Le donne della sua famiglia somigliano ai personaggi? “Elena Ferrante dice sempre che la finzione letteraria è il luogo migliore per raccontare la verità, e io sono d’accordo con lei. Ho una sorella che, come la sorella del libro, si chiama Sara, e le è accaduto tutto quello che accade al personaggio. E ho una madre che, come la madre descritta nel libro, è la
regina dei funerali: il suo hobby è quello di partecipare a tutti i funerali della parrocchia”.
E’ un aneddoto divertente.
“A modo suo sì. Io la chiamo la mia “tripadvisor dei funerali”. Nella nostra parrocchia c’è un tasso di mortalità che nemmeno a Cabot Cove, la cittadina di Jessica Fletcher: lei in media partecipa a tre funerali a settimana, ci sentiamo tutte le sere e mi fa la sua recensione. E’ il suo modo di esorcizzare la morte”. Chiara ama i colori e gli abiti. Che valore attribuisce alla moda? “Gli abiti sono un travestimento, un sogno, un segno e una promessa. Sono una via di fuga e rappresentano la possibilità di essere tutto quello che un’infanzia deprivata di amore e possibilità economiche le ha negato. Si definisce la Robin Hood di Piacenza, ruba ai ricchi per dare a sé. Pensa di essere in credito con la vita: vuole riprendersi tutto quello che le è mancato, anche fidanzandosi con uomini vergognosamente ricchi, sfilando loro anello dopo anello. Sembra spietata, ma in realtà è solo affamata d’amore e insofferente verso la provincia, un mondo che può radere al suolo i sogni”. “Tu saresti la ragazza vestita di Valentino?”. In un post ha raccontato di essere stata criticata da una scrittrice per il suo modo di vestire. Quanto dispiacciono certe affermazioni, specie se a farle è una donna? “Fa male indistintamente che arrivino da una donna o da un uomo, perché i pregiudizi creano dei
giudizi. Probabilmente voleva collocarmi in una casella dove non avrei invaso il suo territorio di intellettuale riconosciuta.

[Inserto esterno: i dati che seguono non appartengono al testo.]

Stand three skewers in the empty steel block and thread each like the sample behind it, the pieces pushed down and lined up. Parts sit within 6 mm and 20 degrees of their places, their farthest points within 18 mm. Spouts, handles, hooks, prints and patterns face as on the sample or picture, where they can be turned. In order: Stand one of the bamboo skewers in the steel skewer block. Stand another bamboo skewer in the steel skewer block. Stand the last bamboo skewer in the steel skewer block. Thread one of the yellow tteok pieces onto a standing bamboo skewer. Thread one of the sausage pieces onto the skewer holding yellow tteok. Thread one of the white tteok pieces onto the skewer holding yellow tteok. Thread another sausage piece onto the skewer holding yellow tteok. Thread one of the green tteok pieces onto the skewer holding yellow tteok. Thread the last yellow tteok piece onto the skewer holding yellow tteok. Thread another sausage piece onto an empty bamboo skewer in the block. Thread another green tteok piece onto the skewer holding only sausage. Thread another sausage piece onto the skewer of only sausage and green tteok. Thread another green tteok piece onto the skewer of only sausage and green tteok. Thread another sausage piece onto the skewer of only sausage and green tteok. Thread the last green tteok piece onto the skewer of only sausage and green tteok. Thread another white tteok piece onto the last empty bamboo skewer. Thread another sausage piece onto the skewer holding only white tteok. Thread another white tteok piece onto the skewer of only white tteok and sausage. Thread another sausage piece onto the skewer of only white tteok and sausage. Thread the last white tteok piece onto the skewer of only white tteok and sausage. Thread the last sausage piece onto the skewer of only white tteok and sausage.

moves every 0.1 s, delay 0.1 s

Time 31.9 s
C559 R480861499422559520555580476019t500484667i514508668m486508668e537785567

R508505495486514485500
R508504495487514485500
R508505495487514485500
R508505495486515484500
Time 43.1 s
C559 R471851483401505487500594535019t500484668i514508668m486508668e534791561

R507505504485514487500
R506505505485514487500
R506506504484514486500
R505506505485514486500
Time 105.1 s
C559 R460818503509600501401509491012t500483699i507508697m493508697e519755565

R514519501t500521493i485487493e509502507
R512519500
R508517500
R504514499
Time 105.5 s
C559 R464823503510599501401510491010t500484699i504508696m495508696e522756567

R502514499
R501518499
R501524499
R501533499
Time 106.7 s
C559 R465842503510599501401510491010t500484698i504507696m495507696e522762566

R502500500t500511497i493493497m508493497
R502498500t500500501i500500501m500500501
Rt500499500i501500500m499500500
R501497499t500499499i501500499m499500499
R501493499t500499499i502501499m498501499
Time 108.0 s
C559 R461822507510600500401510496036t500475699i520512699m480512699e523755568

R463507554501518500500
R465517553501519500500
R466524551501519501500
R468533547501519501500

Mi sono resa conto che stare dentro un cliché non è difficile, la cosa difficile è uscire da quel cliché, e io sono fiera di indossare abiti di Valentino o dei mercatini dell’usato e rivendicare la mia unicità anche attraverso i vestiti.
A un certo punto la protagonista incontra Nicola. In cosa riesce quest’uomo dove gli altri hanno fallito? “Lei ha paura a donarsi e pensa che nessuno potrebbe amarla. Quest’uomo, invece, riesce a vedere in lei qualcosa di molto fragile, ma anche di molto puro. E’ una specie di dottor Frankestein, convinto di poter riparare le cose rotte, e di imprimere nuova vita alle persone”.